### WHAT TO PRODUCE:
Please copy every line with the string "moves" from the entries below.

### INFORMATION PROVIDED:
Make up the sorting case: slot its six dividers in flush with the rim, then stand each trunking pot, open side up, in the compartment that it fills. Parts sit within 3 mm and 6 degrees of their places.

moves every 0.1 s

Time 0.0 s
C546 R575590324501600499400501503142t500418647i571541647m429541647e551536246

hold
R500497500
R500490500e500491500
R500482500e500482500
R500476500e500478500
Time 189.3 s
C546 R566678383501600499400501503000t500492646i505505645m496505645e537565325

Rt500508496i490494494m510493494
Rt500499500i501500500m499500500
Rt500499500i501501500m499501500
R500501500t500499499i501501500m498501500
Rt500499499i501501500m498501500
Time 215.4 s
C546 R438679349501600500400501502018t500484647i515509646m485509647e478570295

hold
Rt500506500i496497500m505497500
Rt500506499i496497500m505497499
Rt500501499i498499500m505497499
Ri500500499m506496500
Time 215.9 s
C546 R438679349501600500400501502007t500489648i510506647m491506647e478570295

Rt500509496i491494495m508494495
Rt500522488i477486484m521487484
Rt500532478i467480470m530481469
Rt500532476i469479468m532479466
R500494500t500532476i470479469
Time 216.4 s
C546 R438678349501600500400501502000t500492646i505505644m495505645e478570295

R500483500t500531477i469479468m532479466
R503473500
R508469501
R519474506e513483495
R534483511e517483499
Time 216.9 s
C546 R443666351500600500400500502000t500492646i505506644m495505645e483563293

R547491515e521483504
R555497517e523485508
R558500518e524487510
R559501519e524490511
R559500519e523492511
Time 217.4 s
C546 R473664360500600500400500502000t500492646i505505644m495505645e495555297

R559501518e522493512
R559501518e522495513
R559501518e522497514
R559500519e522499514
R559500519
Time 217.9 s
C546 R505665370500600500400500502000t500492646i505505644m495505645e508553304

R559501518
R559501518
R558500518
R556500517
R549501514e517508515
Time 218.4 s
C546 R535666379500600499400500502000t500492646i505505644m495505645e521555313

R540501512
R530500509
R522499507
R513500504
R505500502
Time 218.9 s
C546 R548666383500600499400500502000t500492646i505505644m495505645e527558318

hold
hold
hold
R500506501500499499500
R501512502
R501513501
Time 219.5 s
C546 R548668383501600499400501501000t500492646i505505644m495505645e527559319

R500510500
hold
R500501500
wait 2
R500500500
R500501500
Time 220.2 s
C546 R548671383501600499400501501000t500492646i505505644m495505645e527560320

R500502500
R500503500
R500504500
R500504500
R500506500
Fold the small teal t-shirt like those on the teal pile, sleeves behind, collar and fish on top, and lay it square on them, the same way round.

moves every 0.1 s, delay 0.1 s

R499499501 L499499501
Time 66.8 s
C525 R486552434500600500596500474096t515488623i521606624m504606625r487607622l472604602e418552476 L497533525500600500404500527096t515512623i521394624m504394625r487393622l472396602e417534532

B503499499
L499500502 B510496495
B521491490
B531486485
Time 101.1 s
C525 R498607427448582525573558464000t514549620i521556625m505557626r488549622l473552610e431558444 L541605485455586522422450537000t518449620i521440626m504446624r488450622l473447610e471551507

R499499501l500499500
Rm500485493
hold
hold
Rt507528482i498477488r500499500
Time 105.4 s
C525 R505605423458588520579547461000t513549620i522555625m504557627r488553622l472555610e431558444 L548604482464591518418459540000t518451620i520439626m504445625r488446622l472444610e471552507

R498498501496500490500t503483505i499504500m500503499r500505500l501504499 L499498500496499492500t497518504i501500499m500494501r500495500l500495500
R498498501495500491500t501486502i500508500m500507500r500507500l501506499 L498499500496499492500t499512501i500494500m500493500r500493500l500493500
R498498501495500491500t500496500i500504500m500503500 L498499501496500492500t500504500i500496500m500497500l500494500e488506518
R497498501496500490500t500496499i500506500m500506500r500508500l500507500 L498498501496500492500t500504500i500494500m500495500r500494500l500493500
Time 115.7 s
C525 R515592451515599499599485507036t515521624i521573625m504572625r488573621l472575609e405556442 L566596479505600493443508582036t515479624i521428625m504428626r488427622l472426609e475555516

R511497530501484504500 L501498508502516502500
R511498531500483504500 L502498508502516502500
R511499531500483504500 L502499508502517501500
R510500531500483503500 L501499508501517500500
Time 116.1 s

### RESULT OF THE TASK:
moves every 0.1 s
moves every 0.1 s, delay 0.1 s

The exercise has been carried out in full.